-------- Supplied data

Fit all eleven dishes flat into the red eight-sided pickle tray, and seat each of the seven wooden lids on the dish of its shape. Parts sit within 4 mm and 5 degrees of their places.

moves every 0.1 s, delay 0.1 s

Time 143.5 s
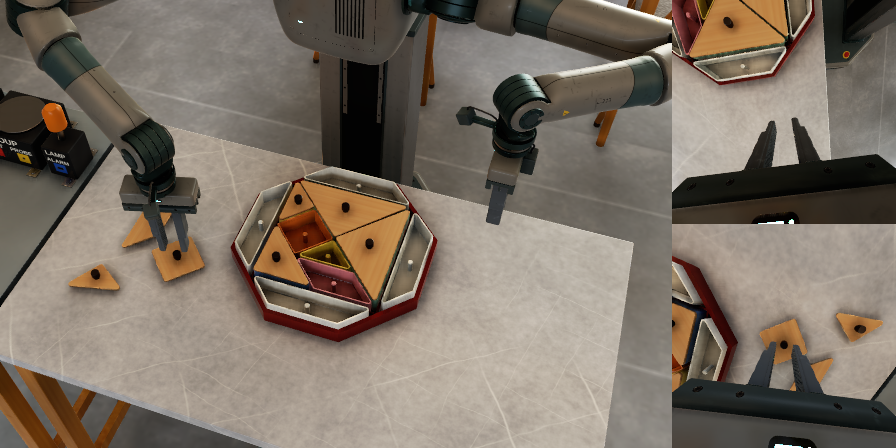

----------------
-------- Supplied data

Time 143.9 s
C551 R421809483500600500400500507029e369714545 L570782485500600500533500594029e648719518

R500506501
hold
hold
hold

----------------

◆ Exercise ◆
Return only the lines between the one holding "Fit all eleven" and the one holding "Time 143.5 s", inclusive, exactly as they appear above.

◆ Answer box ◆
Fit all eleven dishes flat into the red eight-sided pickle tray, and seat each of the seven wooden lids on the dish of its shape. Parts sit within 4 mm and 5 degrees of their places.

moves every 0.1 s, delay 0.1 s

Time 143.5 s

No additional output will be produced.